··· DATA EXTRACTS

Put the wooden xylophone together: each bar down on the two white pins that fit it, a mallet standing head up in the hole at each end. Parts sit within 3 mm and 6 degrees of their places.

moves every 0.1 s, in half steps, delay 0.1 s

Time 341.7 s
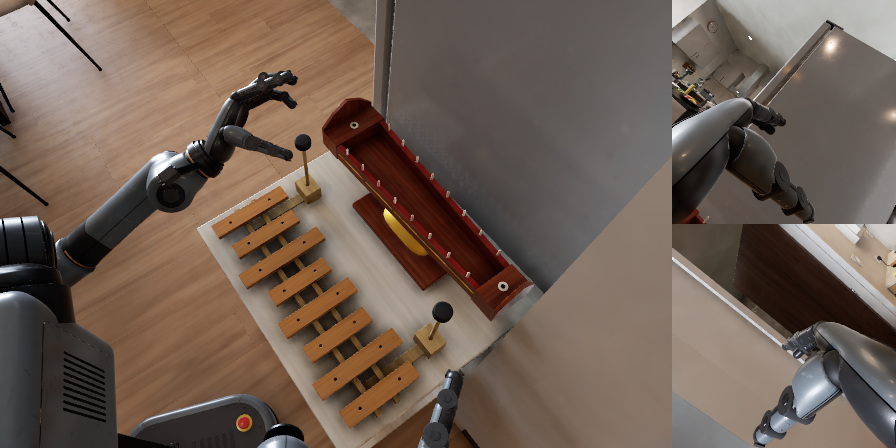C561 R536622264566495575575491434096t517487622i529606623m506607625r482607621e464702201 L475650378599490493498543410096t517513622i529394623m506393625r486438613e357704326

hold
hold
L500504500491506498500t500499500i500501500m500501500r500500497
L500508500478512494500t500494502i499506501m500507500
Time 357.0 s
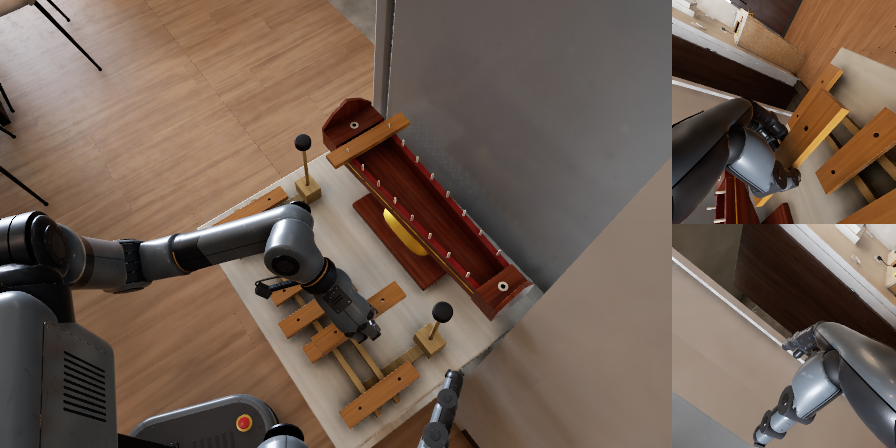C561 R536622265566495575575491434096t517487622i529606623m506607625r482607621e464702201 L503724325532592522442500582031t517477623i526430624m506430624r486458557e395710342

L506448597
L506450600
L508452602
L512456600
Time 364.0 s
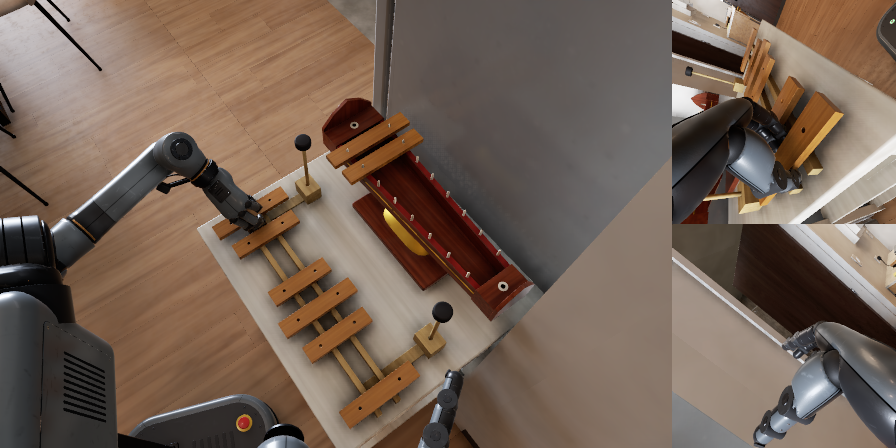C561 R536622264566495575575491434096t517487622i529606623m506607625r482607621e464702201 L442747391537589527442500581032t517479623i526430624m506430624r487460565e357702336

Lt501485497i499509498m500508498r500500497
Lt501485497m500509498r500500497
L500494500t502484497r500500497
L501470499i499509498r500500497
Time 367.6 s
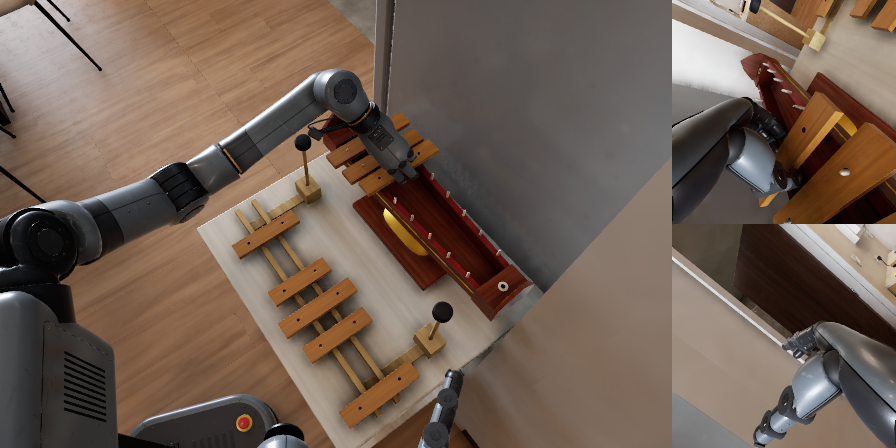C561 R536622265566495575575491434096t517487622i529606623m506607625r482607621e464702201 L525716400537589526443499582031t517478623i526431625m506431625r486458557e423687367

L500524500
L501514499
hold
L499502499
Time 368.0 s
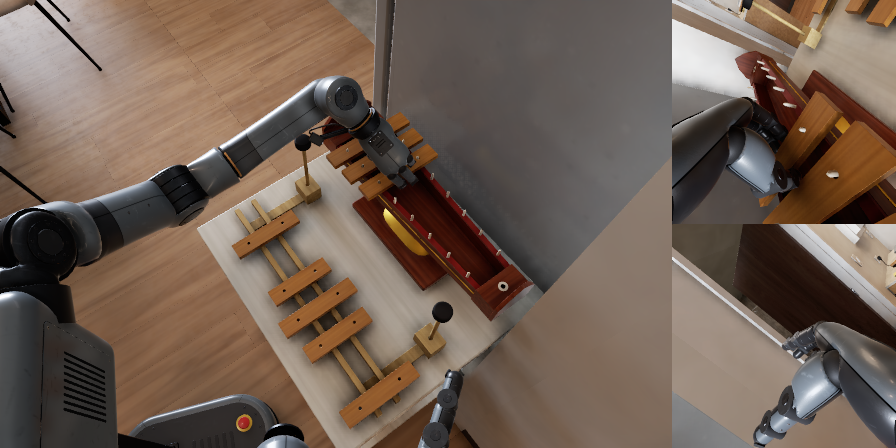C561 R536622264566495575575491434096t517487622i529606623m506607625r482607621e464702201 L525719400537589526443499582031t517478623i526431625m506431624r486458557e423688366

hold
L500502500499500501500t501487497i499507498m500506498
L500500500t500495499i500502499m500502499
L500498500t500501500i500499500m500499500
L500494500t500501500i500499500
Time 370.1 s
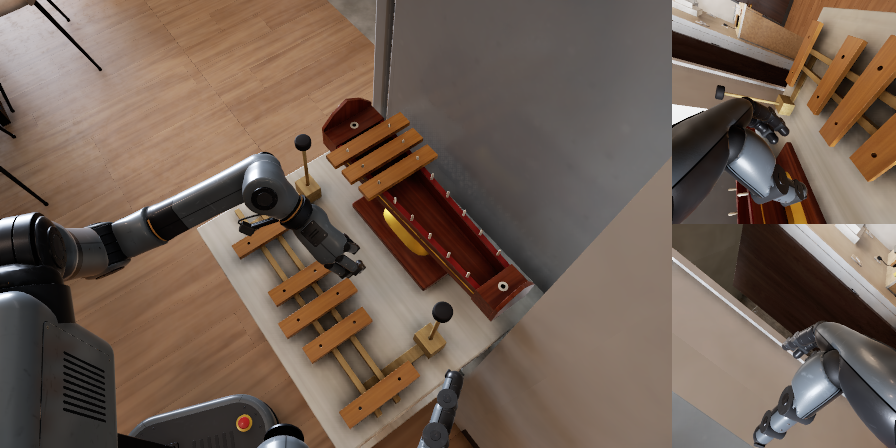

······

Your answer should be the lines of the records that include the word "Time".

Time 341.7 s
Time 357.0 s
Time 364.0 s
Time 367.6 s
Time 368.0 s
Time 370.1 s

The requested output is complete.